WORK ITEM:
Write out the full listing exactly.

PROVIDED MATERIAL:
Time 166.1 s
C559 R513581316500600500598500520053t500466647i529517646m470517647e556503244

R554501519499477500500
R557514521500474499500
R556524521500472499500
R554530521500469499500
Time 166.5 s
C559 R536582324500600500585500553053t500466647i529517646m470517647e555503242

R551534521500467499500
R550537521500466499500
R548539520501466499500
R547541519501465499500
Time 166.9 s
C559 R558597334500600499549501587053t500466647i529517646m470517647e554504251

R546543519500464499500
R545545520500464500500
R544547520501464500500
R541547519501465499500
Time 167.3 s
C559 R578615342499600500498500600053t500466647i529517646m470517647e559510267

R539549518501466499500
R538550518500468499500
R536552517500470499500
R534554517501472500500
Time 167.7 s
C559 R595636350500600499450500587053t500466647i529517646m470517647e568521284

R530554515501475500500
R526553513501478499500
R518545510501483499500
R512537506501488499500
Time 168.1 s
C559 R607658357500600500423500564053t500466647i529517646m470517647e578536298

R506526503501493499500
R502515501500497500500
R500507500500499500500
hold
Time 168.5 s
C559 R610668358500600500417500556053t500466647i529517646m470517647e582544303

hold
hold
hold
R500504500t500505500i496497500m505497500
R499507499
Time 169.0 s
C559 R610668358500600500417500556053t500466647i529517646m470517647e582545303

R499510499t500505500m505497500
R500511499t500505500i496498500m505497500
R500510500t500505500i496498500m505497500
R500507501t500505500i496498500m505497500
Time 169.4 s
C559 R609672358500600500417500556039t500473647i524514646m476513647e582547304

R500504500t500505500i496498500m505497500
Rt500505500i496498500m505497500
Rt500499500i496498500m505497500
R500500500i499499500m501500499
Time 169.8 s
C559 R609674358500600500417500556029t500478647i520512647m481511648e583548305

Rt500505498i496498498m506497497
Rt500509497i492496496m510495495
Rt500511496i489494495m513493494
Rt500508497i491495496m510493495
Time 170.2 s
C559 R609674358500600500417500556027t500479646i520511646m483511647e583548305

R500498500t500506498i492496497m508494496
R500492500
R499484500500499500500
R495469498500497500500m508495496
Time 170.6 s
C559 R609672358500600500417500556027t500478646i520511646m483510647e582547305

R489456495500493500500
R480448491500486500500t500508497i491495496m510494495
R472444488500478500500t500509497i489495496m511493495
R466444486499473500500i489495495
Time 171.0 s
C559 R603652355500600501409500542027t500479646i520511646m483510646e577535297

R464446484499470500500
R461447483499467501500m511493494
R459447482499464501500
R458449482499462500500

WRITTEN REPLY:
Time 166.1 s
C559 R513581316500600500598500520053t500466647i529517646m470517647e556503244

R554501519499477500500
R557514521500474499500
R556524521500472499500
R554530521500469499500
Time 166.5 s
C559 R536582324500600500585500553053t500466647i529517646m470517647e555503242

R551534521500467499500
R550537521500466499500
R548539520501466499500
R547541519501465499500
Time 166.9 s
C559 R558597334500600499549501587053t500466647i529517646m470517647e554504251

R546543519500464499500
R545545520500464500500
R544547520501464500500
R541547519501465499500
Time 167.3 s
C559 R578615342499600500498500600053t500466647i529517646m470517647e559510267

R539549518501466499500
R538550518500468499500
R536552517500470499500
R534554517501472500500
Time 167.7 s
C559 R595636350500600499450500587053t500466647i529517646m470517647e568521284

R530554515501475500500
R526553513501478499500
R518545510501483499500
R512537506501488499500
Time 168.1 s
C559 R607658357500600500423500564053t500466647i529517646m470517647e578536298

R506526503501493499500
R502515501500497500500
R500507500500499500500
hold
Time 168.5 s
C559 R610668358500600500417500556053t500466647i529517646m470517647e582544303

hold
hold
hold
R500504500t500505500i496497500m505497500
R499507499
Time 169.0 s
C559 R610668358500600500417500556053t500466647i529517646m470517647e582545303

R499510499t500505500m505497500
R500511499t500505500i496498500m505497500
R500510500t500505500i496498500m505497500
R500507501t500505500i496498500m505497500
Time 169.4 s
C559 R609672358500600500417500556039t500473647i524514646m476513647e582547304

R500504500t500505500i496498500m505497500
Rt500505500i496498500m505497500
Rt500499500i496498500m505497500
R500500500i499499500m501500499
Time 169.8 s
C559 R609674358500600500417500556029t500478647i520512647m481511648e583548305

Rt500505498i496498498m506497497
Rt500509497i492496496m510495495
Rt500511496i489494495m513493494
Rt500508497i491495496m510493495
Time 170.2 s
C559 R609674358500600500417500556027t500479646i520511646m483511647e583548305

R500498500t500506498i492496497m508494496
R500492500
R499484500500499500500
R495469498500497500500m508495496
Time 170.6 s
C559 R609672358500600500417500556027t500478646i520511646m483510647e582547305

R489456495500493500500
R480448491500486500500t500508497i491495496m510494495
R472444488500478500500t500509497i489495496m511493495
R466444486499473500500i489495495
Time 171.0 s
C559 R603652355500600501409500542027t500479646i520511646m483510646e577535297

R464446484499470500500
R461447483499467501500m511493494
R459447482499464501500
R458449482499462500500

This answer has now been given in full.